Post-stroke dementia – a comprehensive review
Neuroimaging in PSD provides significant information about the anatomical substrate of the disorder and has an important role in PSD diagnosis. Further, it adds to prediction of cognitive decline after stroke; for example, hippocampal atrophy is a strong predictor for PSD outcome [12, 66]. Most acute stroke patients undergo CT brain imaging and, therefore, CT studies are representative of the whole clinical population. In everyday practice, CT is performed mainly to exclude intracerebral hemorrhage and certain stroke mimics (e.g., brain tumors), and can often show early signs of ischemia, as well as old stroke lesions. Additionally, the presence and extension of cerebral atrophy and white matter lesions can easily be seen on brain CT scans. Such neuroimaging characteristics may help predict subsequent cognitive impairment [67, 68].
MRI represents the most significant neuroimaging modality in PSD. If not contraindicated, MRI, rather than CT, is preferred for daily, routine clinical use as well as in research studies since it has higher specificity and sensitivity for detecting pathological substrates [66]. Neuroimaging standards with a generally accepted terminology allowing comparison of findings between different centers have been suggested (STandards for ReportIng Vascular changes on nEuroimaging, STRIVE) [69]. A large number of studies recognized MRI signs of cerebral SVD (lacunes, white matter hyperintensities, microbleeds, silent infarcts, white matter changes), as well as global cerebral atrophy and medial-temporal lobe atrophy as determinants and predictors of PSD. Vascular lesions associated with PSD are mainly found in subcortical brain areas, especially including sub-frontal and orbitofrontal white matter circuits.

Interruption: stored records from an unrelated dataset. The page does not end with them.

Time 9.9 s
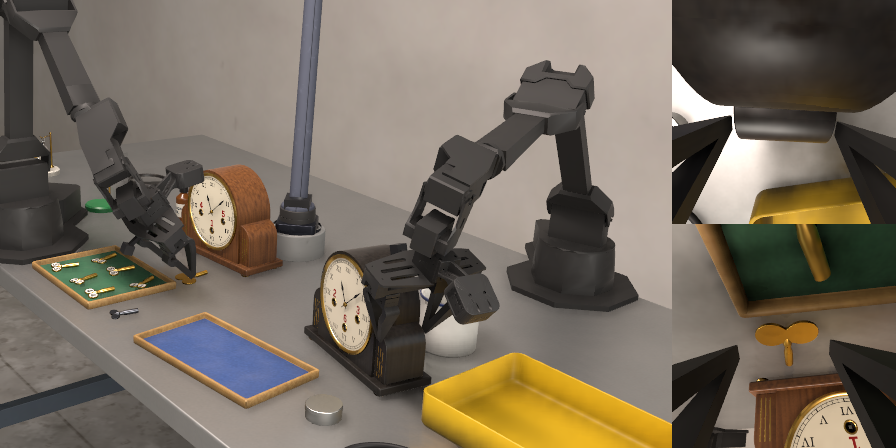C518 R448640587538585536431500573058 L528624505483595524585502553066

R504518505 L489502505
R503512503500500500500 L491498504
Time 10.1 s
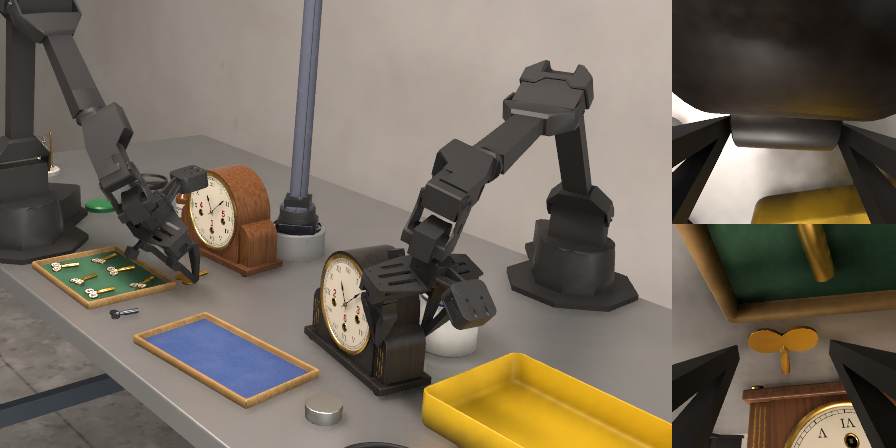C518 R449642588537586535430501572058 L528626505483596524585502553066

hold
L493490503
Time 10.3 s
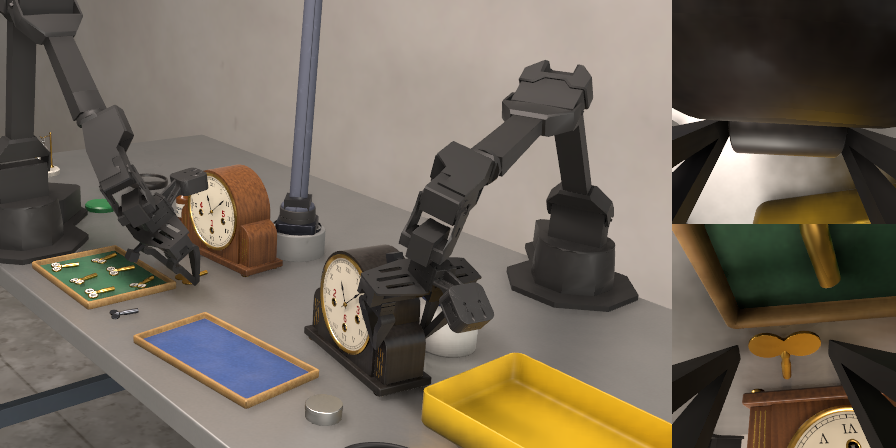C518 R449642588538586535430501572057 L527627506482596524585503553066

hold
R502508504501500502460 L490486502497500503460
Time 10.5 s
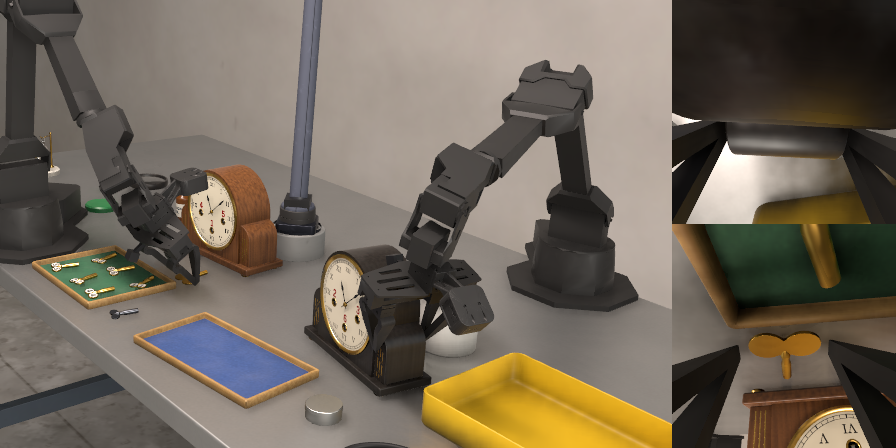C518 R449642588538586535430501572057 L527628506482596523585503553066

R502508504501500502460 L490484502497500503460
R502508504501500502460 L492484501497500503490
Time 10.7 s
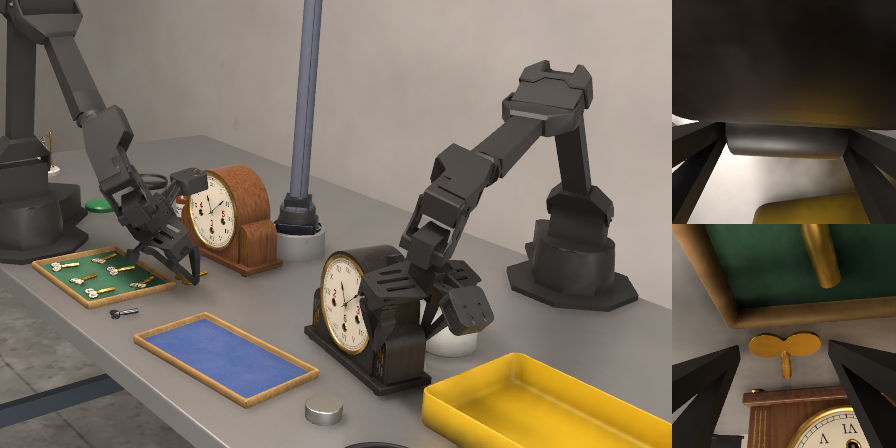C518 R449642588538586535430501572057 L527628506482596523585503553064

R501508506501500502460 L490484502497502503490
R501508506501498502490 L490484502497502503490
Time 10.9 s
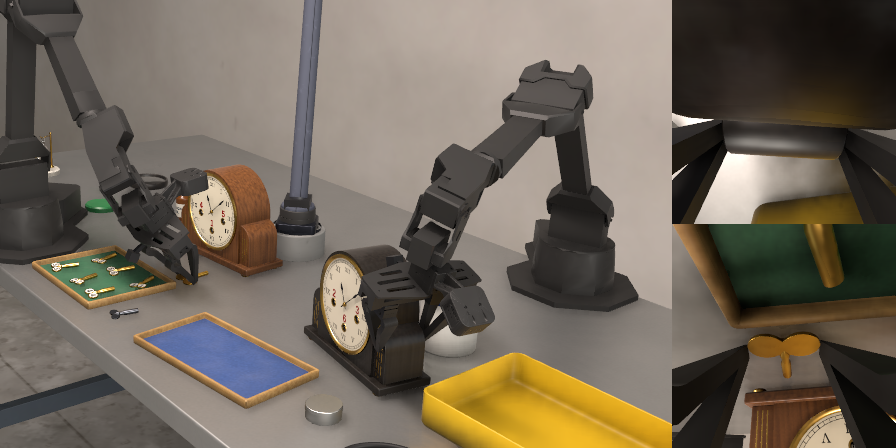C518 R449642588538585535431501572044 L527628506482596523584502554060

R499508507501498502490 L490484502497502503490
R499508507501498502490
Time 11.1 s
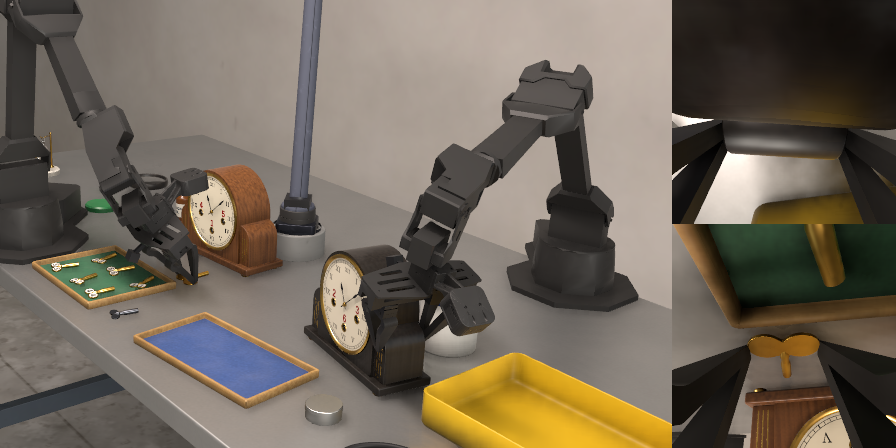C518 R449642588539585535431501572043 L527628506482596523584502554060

These lesions include single infarction in strategic areas such as the dominant thalamus or angular gyrus, deep areas of frontal lobe, and the left hemisphere, as well as brain infarcts in both hemispheres and volume-driven infarctions reaching a critical threshold of brain tissue loss or injury [70]. Additionally to size and location of the vascular lesion, the involvement of functional network fiber tracts, assessed by diffusion tensor imaging, may be crucial for cognitive impairment after stroke; its role is still being studied [71]. Although brain atrophy is a frequent finding in cerebral SVD, the pathophysiological mechanisms are not fully elucidated. In a recent study, Duering et al. [72] showed that cortical neurodegeneration following ischemia in the subcortical region probably represents pathophysiological mechanisms for cerebral atrophy in cerebrovascular disease; they showed that subcortical infarcts trigger focal thinning in connected cortical areas. Additionally, patients with mild VCI showed clear progressive gray matter atrophy in cortical (temporal and frontal) and subcortical (pons, caudate and cerebellum) regions after first-ever lacunar stroke, in contrast to patients without initial cognitive impairment [73].

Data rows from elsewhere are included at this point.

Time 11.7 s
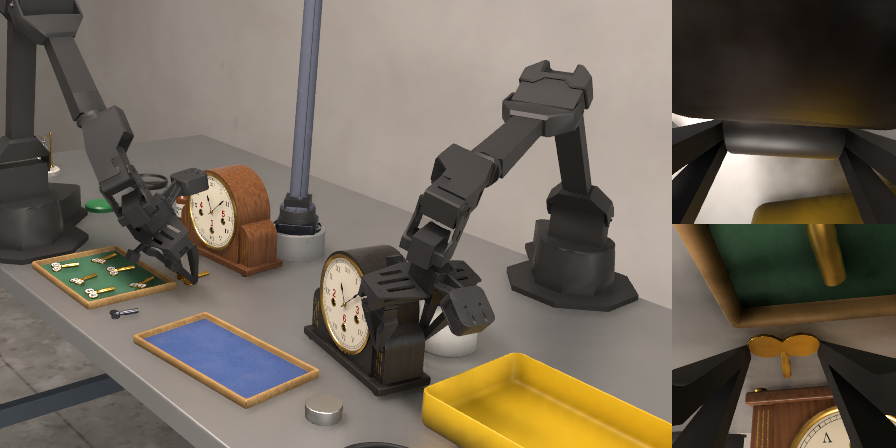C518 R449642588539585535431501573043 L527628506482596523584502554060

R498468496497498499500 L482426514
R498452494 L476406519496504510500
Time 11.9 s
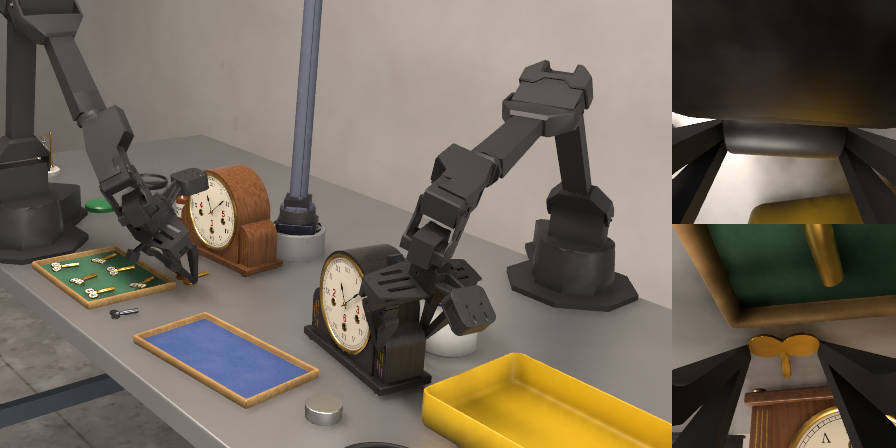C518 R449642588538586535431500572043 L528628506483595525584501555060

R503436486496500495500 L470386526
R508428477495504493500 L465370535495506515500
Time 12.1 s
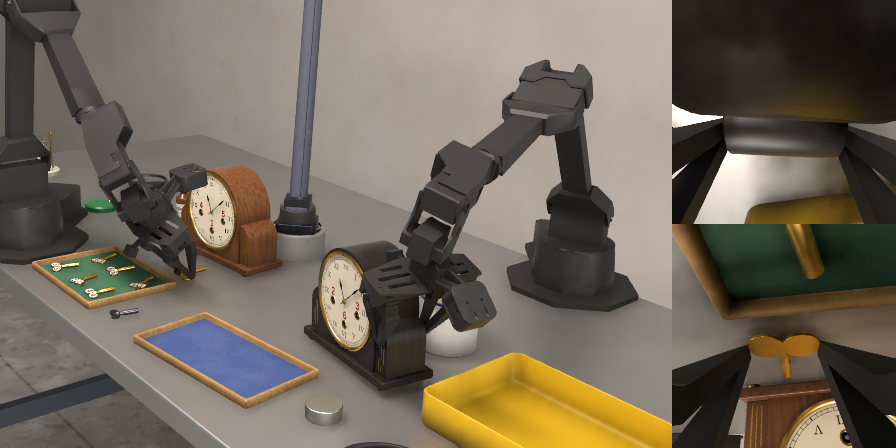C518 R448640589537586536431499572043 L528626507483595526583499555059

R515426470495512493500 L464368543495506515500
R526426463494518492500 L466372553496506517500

Mild to moderate stroke patients with pre-existing white matter lesions are more vulnerable to cognitive impairment regardless of their new ischemic lesions [74]. Results from the SMART-MR study suggested that the interaction between brain atrophy and white matter hyperintensities or infarcts could aggravate cognitive decline [75]. There is evidence of the role of hippocampal mean diffusivity in the post-stroke cognitive state, above and beyond that of volume and connectivity of this structure [76].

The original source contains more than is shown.